Владимир знал причину. На них обоих одинаково действовал праздничный перезвон колоколов, потому что праздники, как и воскресные дни, созданы преимущественно для толпы. А они оба не могли смешаться с толпой. У обоих с толпой не было ничего общего. Или, верней, остались только какие-то воспоминания…

— Что ей надо?

— Мы через час едем в Марсель.

— Элен тоже?

— У меня с собой письмо к ней.

— Дай сюда! И выпей чего-нибудь… Сейчас вернусь. У них в доме все были друг с другом то на «ты», то на «вы». Он поднялся на яхту и постучался в дверь салона, чего Блини не делал никогда.

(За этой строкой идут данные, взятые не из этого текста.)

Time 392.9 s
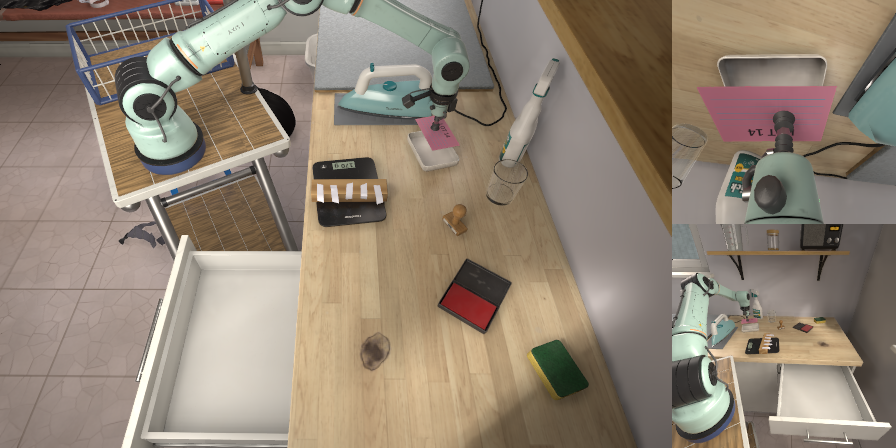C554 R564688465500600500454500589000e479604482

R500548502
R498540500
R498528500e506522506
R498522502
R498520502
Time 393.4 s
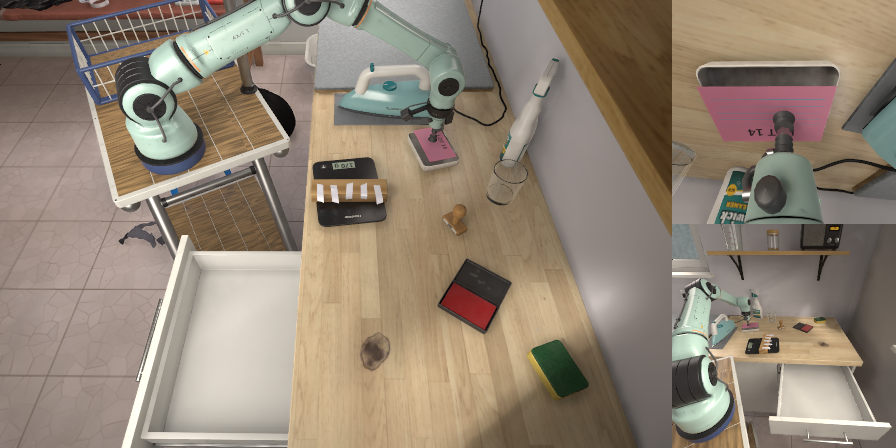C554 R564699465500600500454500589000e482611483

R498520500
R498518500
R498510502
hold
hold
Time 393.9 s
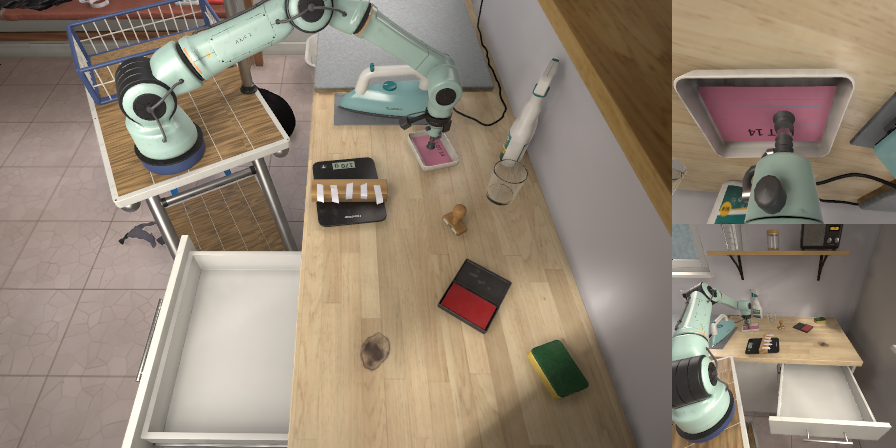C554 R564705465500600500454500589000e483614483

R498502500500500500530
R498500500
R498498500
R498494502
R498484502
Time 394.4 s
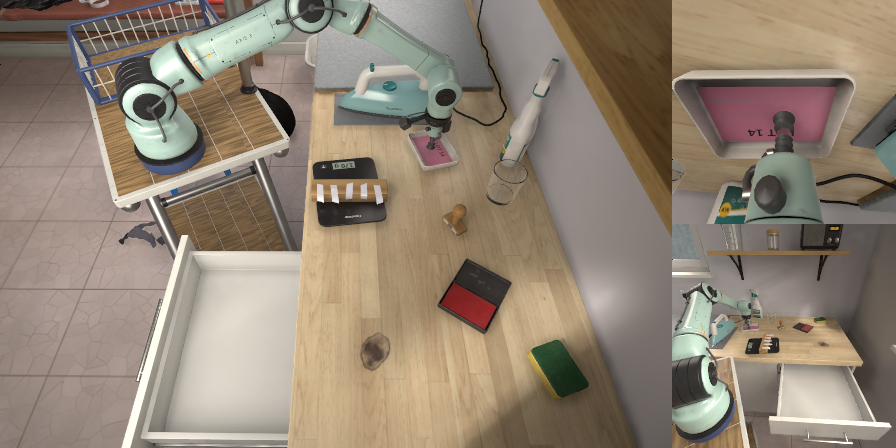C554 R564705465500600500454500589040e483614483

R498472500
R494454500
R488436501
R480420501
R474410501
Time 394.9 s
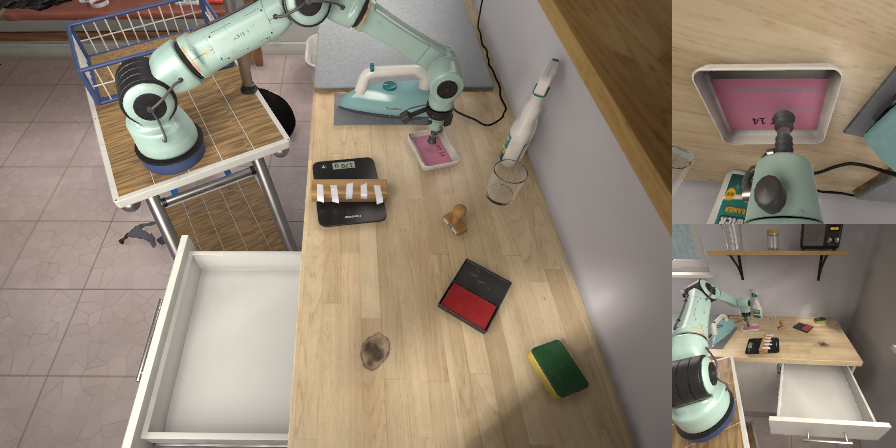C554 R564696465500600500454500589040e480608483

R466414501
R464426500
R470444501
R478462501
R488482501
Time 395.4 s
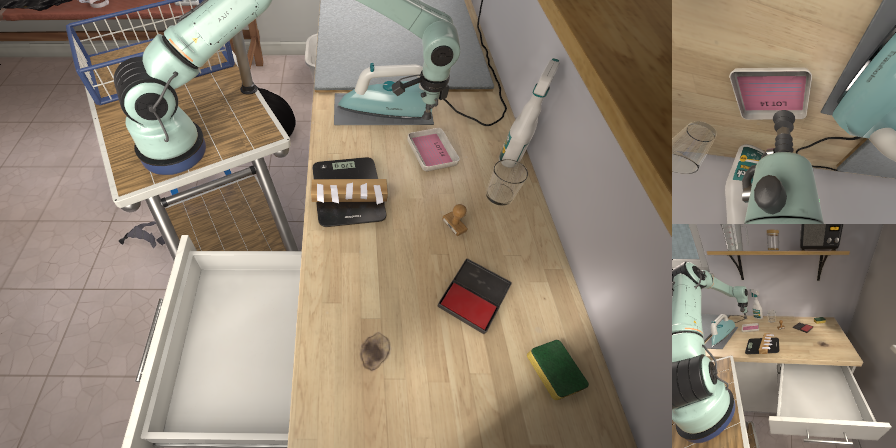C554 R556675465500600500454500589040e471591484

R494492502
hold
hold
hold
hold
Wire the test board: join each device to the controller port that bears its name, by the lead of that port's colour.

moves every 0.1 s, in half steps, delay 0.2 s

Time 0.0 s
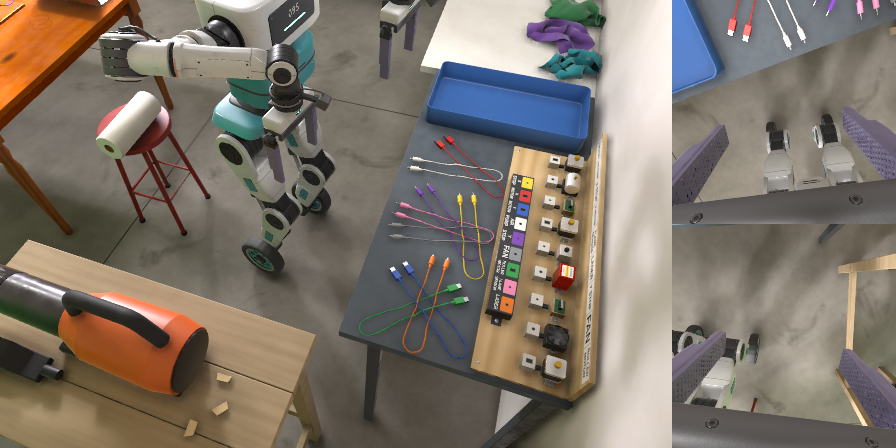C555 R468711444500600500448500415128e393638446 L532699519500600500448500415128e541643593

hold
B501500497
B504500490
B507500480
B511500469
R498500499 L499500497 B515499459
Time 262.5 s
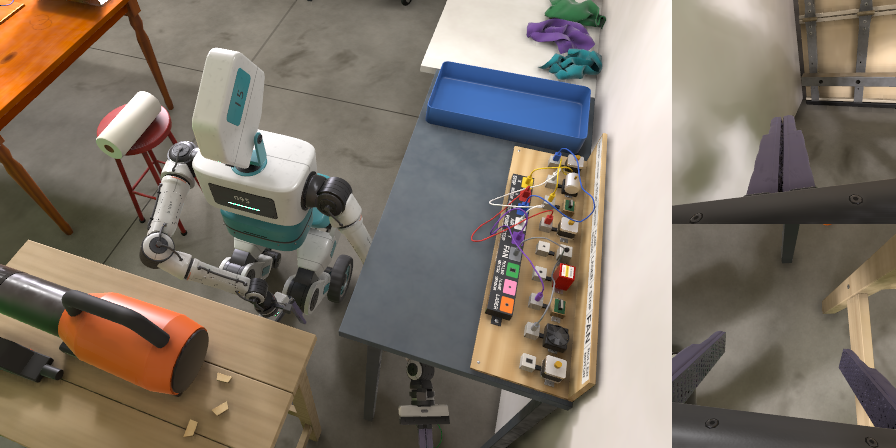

— Вам письмо от матери… — сказал он.

Девушка готовила не жаркое, а котлету, перед прибором лежала раскрытая книга. На картонных тарелочках была разложена закуска.

— Передайте моей матери…

Она остановилась, посмотрела на часы.

— Вы тоже туда едете? — спросила она.

— Куда?

— В Марсель, с матерью и ее подругой…

— Да, она просила, чтобы я поехал.

— Так вот, скажите ей, что я не поеду.

— Но если мы к вечеру не вернемся, вы будете на борту одна.

— Ну и что?

— Вы не боитесь?

— Передайте моей матери, что мне не хочется ехать в Марсель.

Она села за стол; воздух в салоне был пропитан запахом поджаренной котлеты и солнечным зноем; залитая ослепительным светом, раскрытая книга лежала перед ней.

— Вы думаете, что… — осмелился он возразить.

— Значит, вы передадите моей матери то, что я сказала, не так ли?

Отвечать было нечего. В такие минуты она была высокомерна, как знатная дама эпохи французских королей. Но величие ее состояло из одиночества, из раскрытой книги и котлеты, из неприкосновенности маленького салона, где она будет жить, час за часом, будто за его стенами ничего более не существует.

— До свидания, мадмуазель!

— До свидания, Владимир!

Он сошел по трапу. Ждать было нечего, день неизбежно должен был кончиться именно так. Владимир выпил два больших стакана местной виноградной водки, и веки его тотчас же покраснели.